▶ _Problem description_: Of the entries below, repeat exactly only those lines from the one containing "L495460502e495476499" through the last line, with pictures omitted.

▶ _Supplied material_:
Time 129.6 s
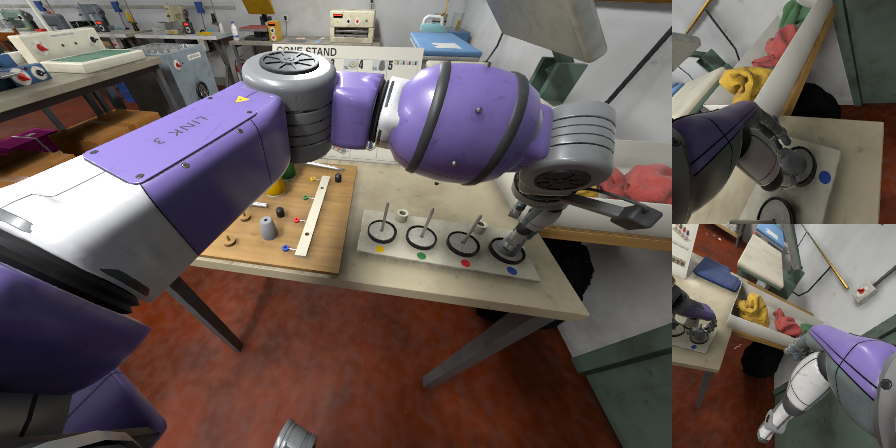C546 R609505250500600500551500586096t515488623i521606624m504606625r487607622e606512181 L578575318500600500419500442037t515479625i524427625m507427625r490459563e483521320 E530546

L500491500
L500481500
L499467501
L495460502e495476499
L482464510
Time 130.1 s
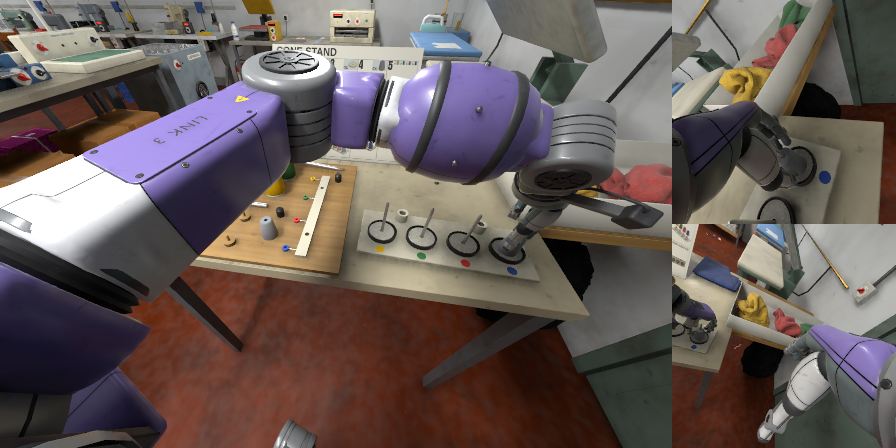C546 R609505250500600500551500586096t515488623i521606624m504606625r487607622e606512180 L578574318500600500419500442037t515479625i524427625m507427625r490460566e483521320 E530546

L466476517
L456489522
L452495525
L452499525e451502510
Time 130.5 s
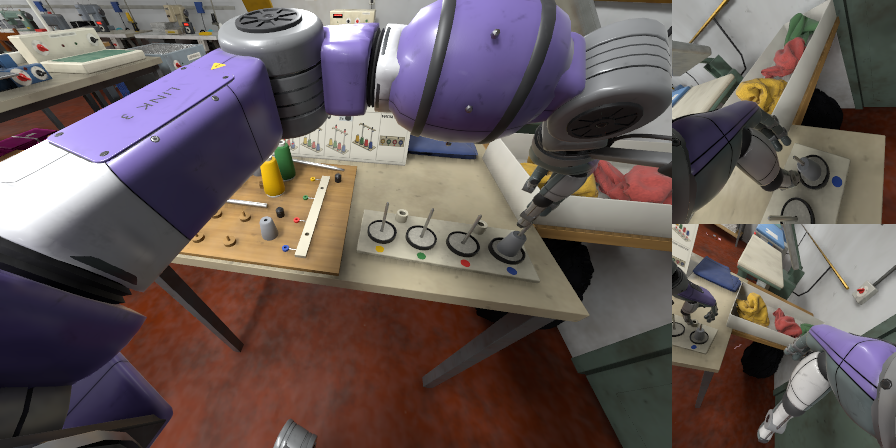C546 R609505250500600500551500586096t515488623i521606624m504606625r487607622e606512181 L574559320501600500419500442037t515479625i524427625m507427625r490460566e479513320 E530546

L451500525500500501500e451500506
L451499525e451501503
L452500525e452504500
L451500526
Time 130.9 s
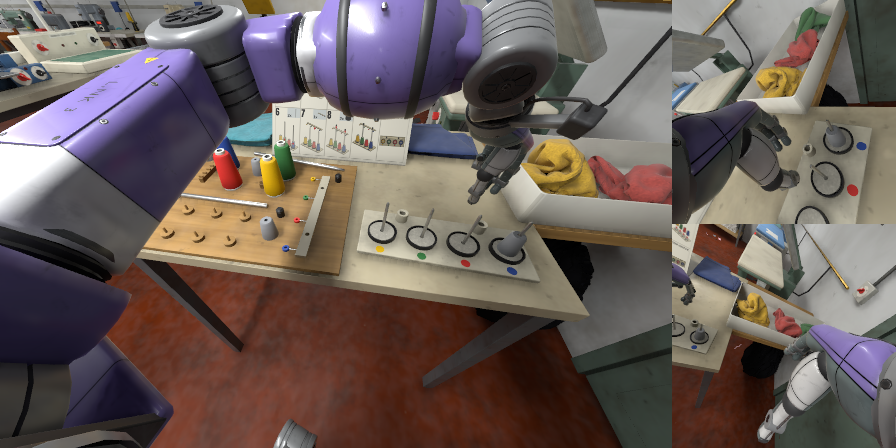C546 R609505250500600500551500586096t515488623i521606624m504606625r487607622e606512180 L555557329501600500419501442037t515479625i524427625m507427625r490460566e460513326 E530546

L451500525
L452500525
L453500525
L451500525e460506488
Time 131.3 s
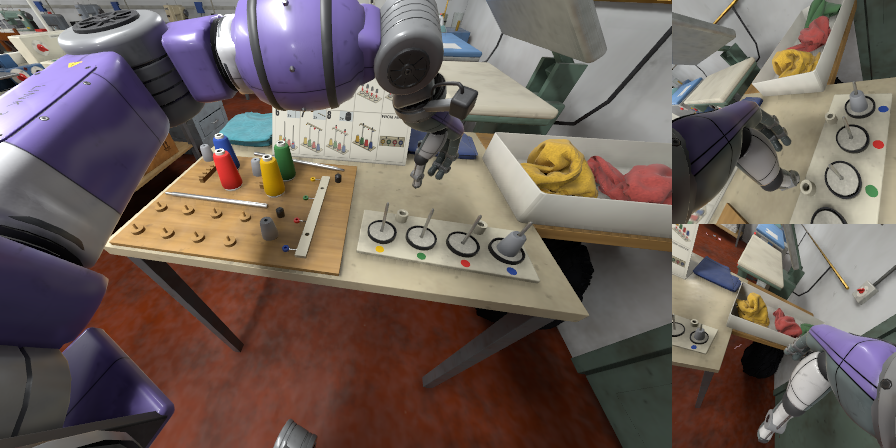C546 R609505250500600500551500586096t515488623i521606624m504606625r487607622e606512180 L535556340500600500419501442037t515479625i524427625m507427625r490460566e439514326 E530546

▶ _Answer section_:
L495460502e495476499
L482464510
Time 130.1 s
C546 R609505250500600500551500586096t515488623i521606624m504606625r487607622e606512180 L578574318500600500419500442037t515479625i524427625m507427625r490460566e483521320 E530546

L466476517
L456489522
L452495525
L452499525e451502510
Time 130.5 s
C546 R609505250500600500551500586096t515488623i521606624m504606625r487607622e606512181 L574559320501600500419500442037t515479625i524427625m507427625r490460566e479513320 E530546

L451500525500500501500e451500506
L451499525e451501503
L452500525e452504500
L451500526
Time 130.9 s
C546 R609505250500600500551500586096t515488623i521606624m504606625r487607622e606512180 L555557329501600500419501442037t515479625i524427625m507427625r490460566e460513326 E530546

L451500525
L452500525
L453500525
L451500525e460506488
Time 131.3 s
C546 R609505250500600500551500586096t515488623i521606624m504606625r487607622e606512180 L535556340500600500419501442037t515479625i524427625m507427625r490460566e439514326 E530546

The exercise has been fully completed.